Although sentiment analysis is still an open problem, the Organization Committee would like to foster research on other tasks related to the processing of the semantics of texts written in Spanish. Consequently, the name of the workshop/shared task has been changed to "Workshop on Semantic Analysis at SEPLN (TASS)".

As in previous years, TASS-2017 proposes two evaluation tasks related to polarity classification at tweet level and at aspect level. The novelty of this year is the proposal of a new dataset for the task of sentiment analysis at document (tweet) level.

Moreover, the Organization Committee appeals to the research community to propose and organize evaluation tasks related to other semantic tasks in the Spanish language. New tasks provide an opportunity to create linguistic resources, evaluate their usefulness, and promotes the consolidation of a community of researchers interested in the addressed topics. Thus, we encourage the semantic processing community to propose and submit evaluation tasks, with the support of the Organization Committee of TASS.

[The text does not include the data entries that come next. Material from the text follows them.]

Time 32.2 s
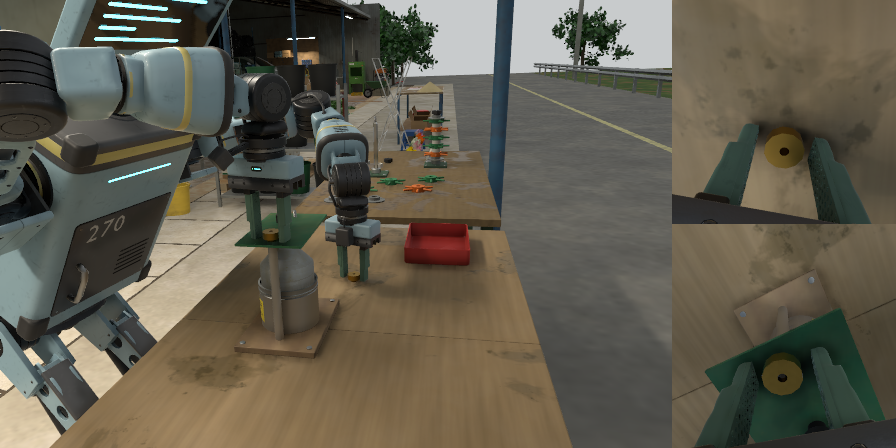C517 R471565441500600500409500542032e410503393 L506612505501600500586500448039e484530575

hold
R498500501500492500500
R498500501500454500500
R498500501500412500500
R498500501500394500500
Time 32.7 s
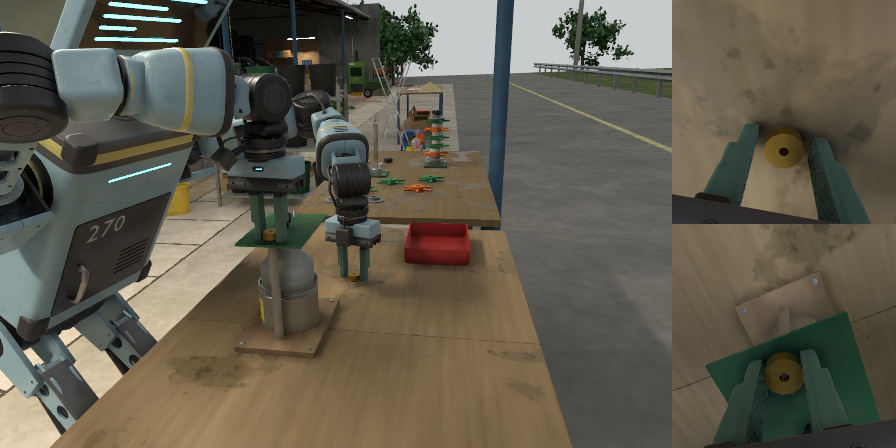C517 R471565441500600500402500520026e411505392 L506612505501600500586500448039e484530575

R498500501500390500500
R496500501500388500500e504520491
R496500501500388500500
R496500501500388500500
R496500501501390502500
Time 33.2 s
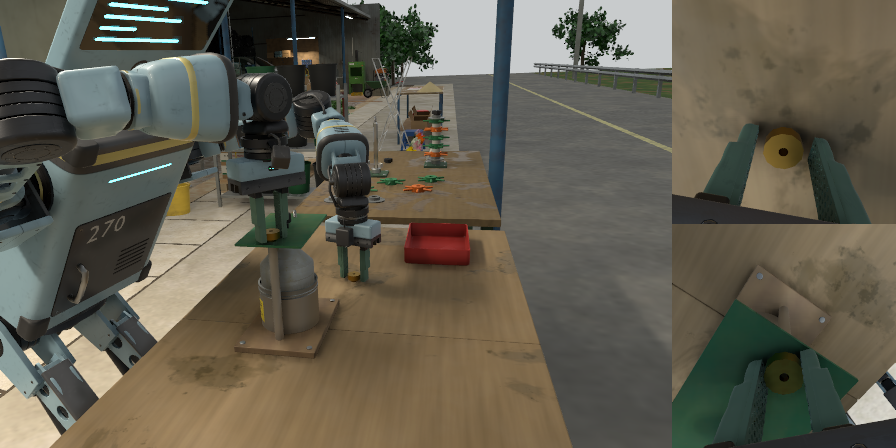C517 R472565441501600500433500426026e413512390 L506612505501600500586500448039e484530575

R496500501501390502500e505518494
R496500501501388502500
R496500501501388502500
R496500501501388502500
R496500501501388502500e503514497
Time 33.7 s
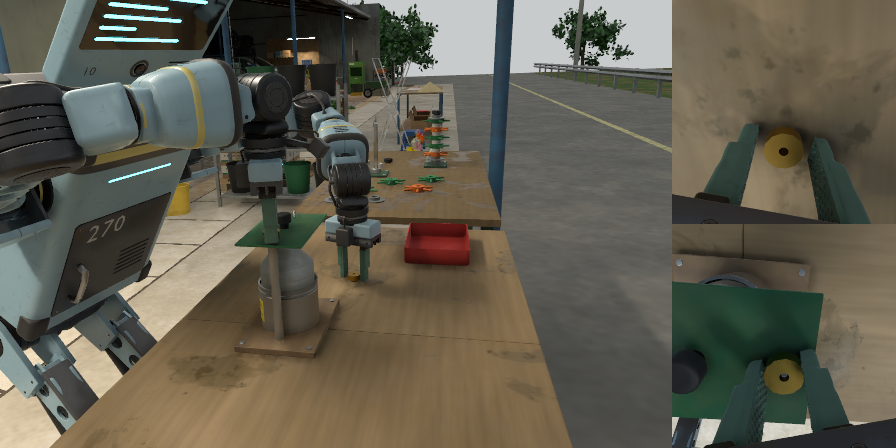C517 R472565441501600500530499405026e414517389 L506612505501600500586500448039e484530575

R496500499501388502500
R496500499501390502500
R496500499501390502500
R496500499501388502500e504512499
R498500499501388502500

TASS-2017 will be the 6th event of the series and will be held in conjunction with the 33rd International Conference of the Spanish Society for Natural Language Processing (SEPLN), in Murcia, Spain, on September 19th, 2017.

A Google Group has been set up for this year’s TASS Shared Task where announcements will be made. Do send your questions and feedback to (tass-tasks@googlegroups.com).

Proposal of Tasks

Semantic analysis has given rise to new tasks that attempt to further improve natural language understanding systems. In the context of sentiment analysis, some such tasks are cross- and multi-domain sentiment analysis, as well as aspect-based sentiment analysis. Outside the sentiment analysis arena, other tasks attracting the interest of the research community are stance classification, negation handling, rumour identification, fake news identification, open information extraction, argumentation mining, classification of semantic relations, and question answering of non-factoid questions, to name a few. We encourage the research community to propose evaluation tasks related to such semantic analysis processes in Spanish. The above list is by no means closed, so feel free to submit any evaluation task proposal that you consider interesting for the research community.

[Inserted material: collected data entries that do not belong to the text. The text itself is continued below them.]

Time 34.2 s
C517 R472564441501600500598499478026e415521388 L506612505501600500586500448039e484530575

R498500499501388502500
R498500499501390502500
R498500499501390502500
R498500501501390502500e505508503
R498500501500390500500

Proposals must include the following:

  • Title of the task
  • Description of the evaluation task
  • Linguistic resources available or resources to be created
  • Important dates
  • Organization committee
  • Contact person (name and email)

The proposals must be sent to tass-sepln@googlegroups.com by April 15, 2017. Notification of acceptance April 21, 2017.

Tasks

Although TASS-2017 will include tasks related to several types of semantic processing tasks, sentiment analysis is still the main target of the workshop. Two tasks address the performance of polarity classification systems of tweets written in Spanish.

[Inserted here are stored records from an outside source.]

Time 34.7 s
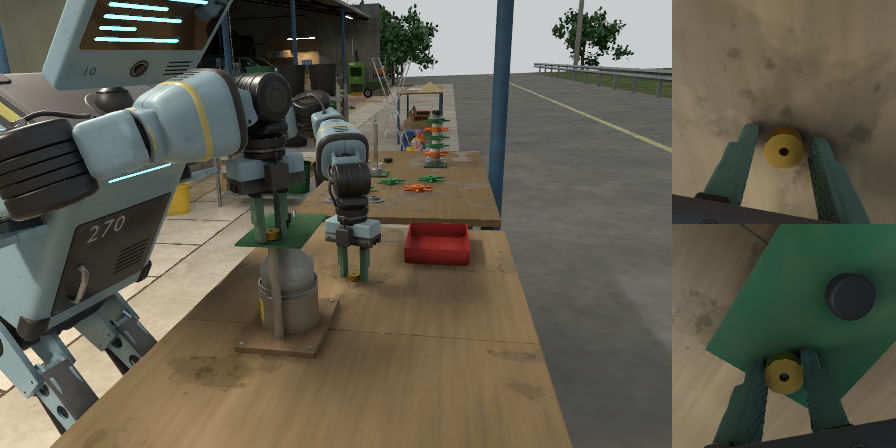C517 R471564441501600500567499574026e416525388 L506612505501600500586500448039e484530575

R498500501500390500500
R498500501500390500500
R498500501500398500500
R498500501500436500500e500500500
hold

Task 1: Sentiment Analysis at Tweet level

This task focuses on the evaluation of polarity classification systems at tweet level in Spanish. Training, development and test datasets will be provided in order to train and evaluate the systems. The new dataset is called InterTASS and it is composed for tweets written in Spanish. For more details, read the Datasets section.

The dataset, which is called InterTASS, is annotated with 4 different polarity labels (P, N, NEU, NONE), and the submitted systems will have to identify the intensity of the opinion expressed in each tweet.

The submitted systems can used any set of data as training dataset, i.e. the training set of InterTASS, other training set from the previous editions or other set of tweets. However, it is forbiden the use of the test set of InterTASS and the test set of the datasets of previous editions as training data. Participants can use any kind of linguistic resource for the development of their classification model. The systems must be evaluated on the test set of InterTASS and the General Corpus of TASS (see previous editions). Participants are expected to submit three experiments per each evaluation set, so each participant team can submit a maximum of 6 systems.

Accuracy and the macro-averaged versions of Precision, Recall and F1 will be used as evaluation measures. Systems will be ranked by the Macro-F1 and Accuracy measures.

Results must be submitted in a plain text file with the following format:

tweet_id \t polarity

Where polarity can be: P, NEU, N, None

Task 2: Aspect-based Sentiment Analysis

The second task proposes the development of aspect-based polarity classification systems. Two datasets are provided to evaluate the systems: Social-TV and STOMPOL. The two datasets have annotated for aspect, the main category of aspect, and the polarity of the opinion about the aspect. The systems have to classify the opinion about the given aspect in a three-intensity level range of opinion: Positive, Neutral and Negative.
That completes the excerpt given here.